The Supreme Court recently posted on its website an order dated Dec. 18 that extended the pilot project that was to expire Dec. 31, 2013.

Under the project initiated in 2012, three Indiana courtrooms were equipped with video cameras supplied by Jefferson Audio Video Systems of Louisville. Ky. Camera recordings from those three courts will form the official appellate transcripts in 15 cases from each court.

In two of the three courts, fewer than 15 appeals designated as camera-transcript cases were generated by the end of 2013, according to the order. Marion Superior Criminal Division 6 Judge Mark Stoner’s court was the lone venue in which 15 appeals were generated using the AV system.

The order indicates that five juvenile cases were generated from the court of Tippecanoe Superior Judge Faith Graham but no civil appeals arose from the court of Allen Superior Judge Nancy Boyer.

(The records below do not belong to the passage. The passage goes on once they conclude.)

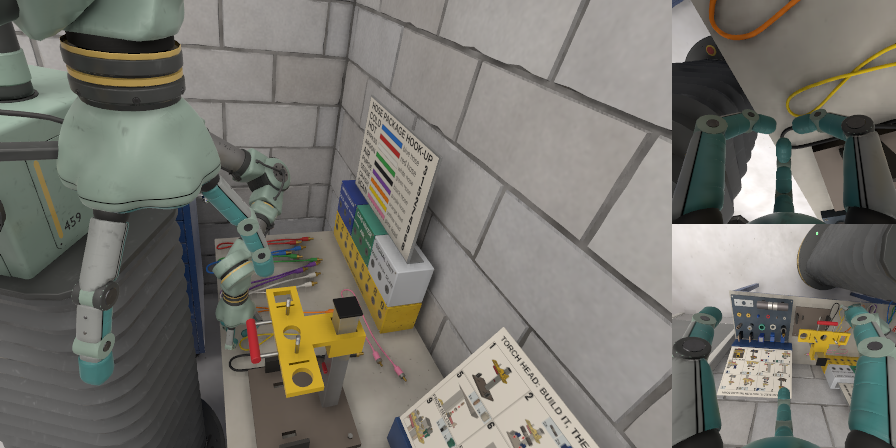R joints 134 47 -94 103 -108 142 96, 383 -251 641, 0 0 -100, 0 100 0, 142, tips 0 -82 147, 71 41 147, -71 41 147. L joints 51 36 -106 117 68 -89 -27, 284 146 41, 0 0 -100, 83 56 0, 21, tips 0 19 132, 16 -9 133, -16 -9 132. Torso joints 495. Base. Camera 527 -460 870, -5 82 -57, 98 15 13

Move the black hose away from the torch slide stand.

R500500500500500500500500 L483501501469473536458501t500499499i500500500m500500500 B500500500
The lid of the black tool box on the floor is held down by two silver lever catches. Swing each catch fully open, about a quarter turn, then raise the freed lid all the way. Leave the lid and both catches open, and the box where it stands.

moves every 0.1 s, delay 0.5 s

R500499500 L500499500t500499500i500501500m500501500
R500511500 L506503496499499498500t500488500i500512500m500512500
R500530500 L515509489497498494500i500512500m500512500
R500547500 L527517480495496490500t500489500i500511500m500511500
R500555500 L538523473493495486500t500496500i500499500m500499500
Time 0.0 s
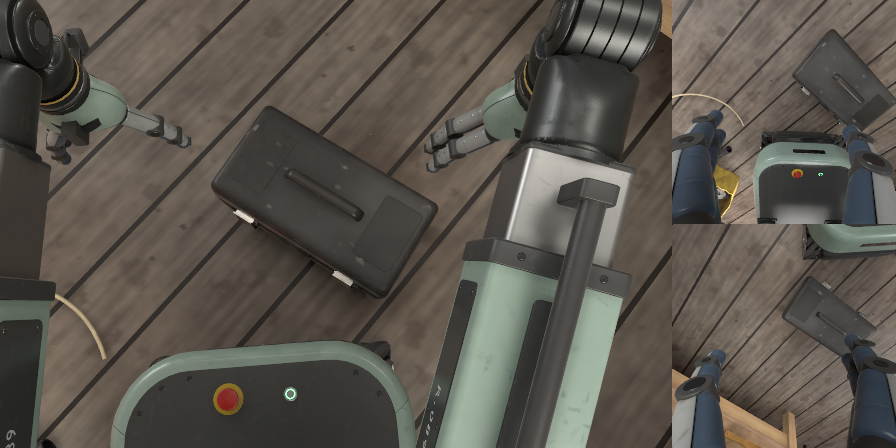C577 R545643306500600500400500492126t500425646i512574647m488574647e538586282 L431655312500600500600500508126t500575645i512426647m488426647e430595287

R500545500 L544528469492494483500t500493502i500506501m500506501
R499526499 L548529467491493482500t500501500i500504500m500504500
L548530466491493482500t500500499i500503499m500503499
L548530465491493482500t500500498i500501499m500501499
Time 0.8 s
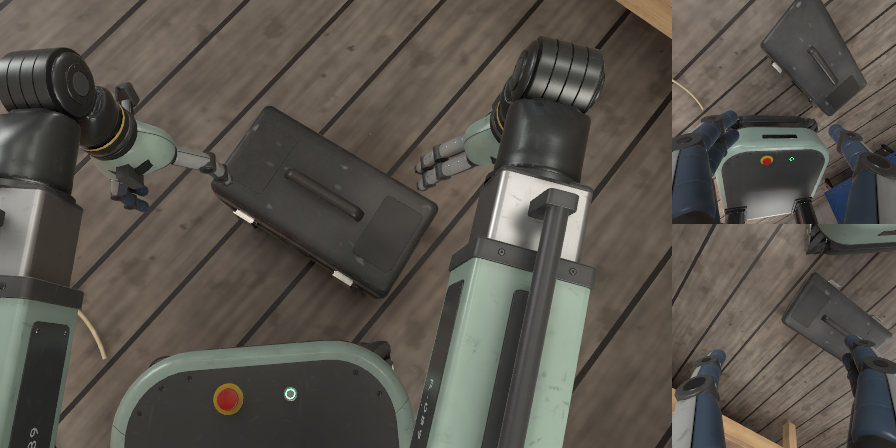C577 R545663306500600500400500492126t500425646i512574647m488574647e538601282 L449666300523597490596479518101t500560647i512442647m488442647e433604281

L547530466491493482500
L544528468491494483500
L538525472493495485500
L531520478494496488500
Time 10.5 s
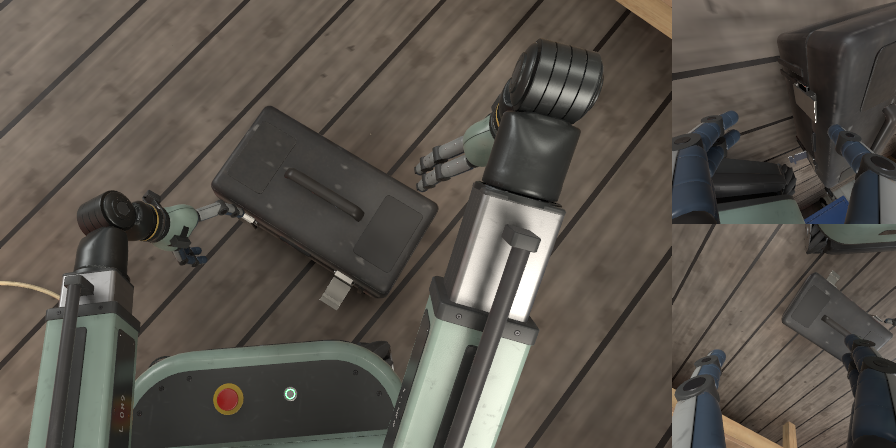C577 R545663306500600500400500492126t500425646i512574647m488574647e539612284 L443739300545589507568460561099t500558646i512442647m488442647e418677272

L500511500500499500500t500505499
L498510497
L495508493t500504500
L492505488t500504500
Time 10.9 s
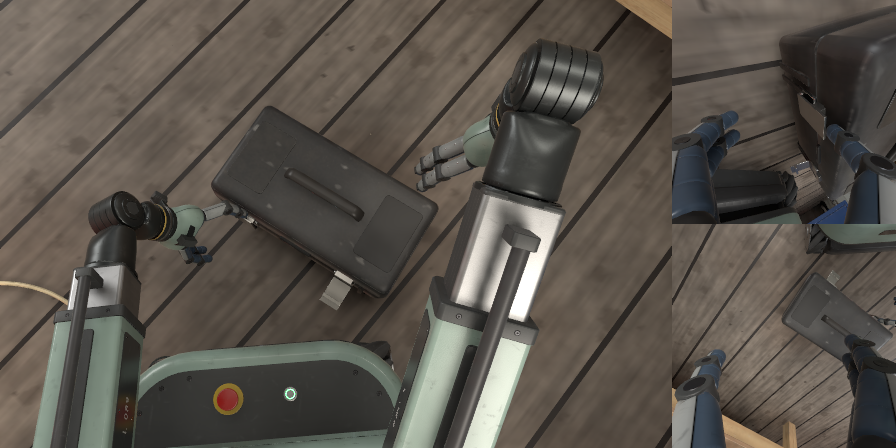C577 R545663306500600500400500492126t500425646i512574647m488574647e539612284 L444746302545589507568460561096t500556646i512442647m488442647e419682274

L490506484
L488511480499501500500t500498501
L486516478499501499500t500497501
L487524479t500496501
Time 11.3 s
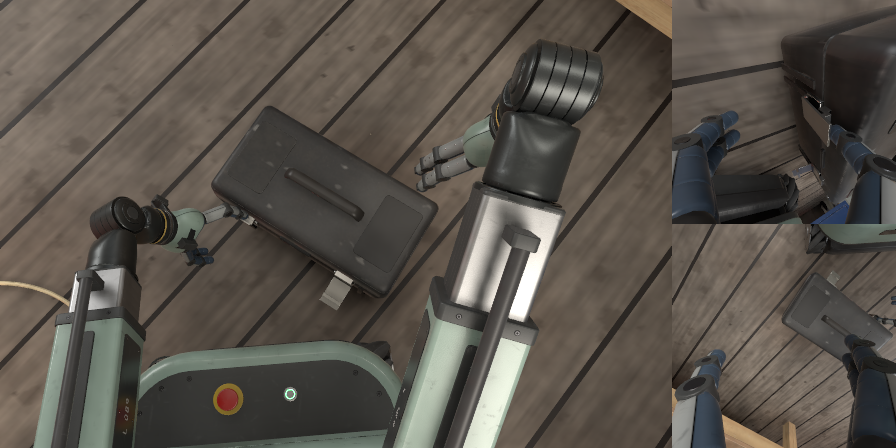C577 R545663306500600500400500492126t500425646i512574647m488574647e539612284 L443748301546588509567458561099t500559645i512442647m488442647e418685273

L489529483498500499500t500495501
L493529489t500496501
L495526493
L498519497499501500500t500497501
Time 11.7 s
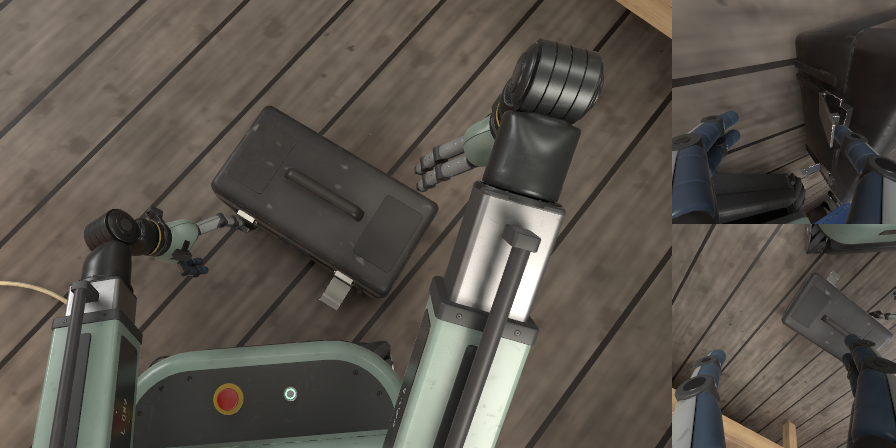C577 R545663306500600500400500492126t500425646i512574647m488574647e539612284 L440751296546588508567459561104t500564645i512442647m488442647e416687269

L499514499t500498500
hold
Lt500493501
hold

“In order to achieve the goal of fifteen designated civil cases, this Court authorizes any of the judicial officers in Marion County, in Tippecanoe County, and in Allen County to use the courtrooms and the JAVS equipment for the purpose of conducting civil case trials,” the order says. “If a Notice of Appeal is filed in any of those cases, the presiding judicial officer may designate that appeal as a pilot project case.”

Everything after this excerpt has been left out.